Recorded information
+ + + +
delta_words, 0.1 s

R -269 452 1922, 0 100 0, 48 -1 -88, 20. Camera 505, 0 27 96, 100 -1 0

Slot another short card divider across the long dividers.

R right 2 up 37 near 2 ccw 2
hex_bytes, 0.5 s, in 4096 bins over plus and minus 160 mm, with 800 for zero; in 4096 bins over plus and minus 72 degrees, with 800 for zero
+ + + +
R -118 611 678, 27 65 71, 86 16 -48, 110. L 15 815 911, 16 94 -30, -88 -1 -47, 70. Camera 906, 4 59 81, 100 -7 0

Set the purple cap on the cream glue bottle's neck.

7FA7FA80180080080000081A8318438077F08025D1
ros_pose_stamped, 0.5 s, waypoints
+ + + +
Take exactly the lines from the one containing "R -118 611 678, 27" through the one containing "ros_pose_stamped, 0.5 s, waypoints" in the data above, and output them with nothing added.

R -118 611 678, 27 65 71, 86 16 -48, 110. L 15 815 911, 16 94 -30, -88 -1 -47, 70. Camera 906, 4 59 81, 100 -7 0

Set the purple cap on the cream glue bottle's neck.

7FA7FA80180080080000081A8318438077F08025D1
ros_pose_stamped, 0.5 s, waypoints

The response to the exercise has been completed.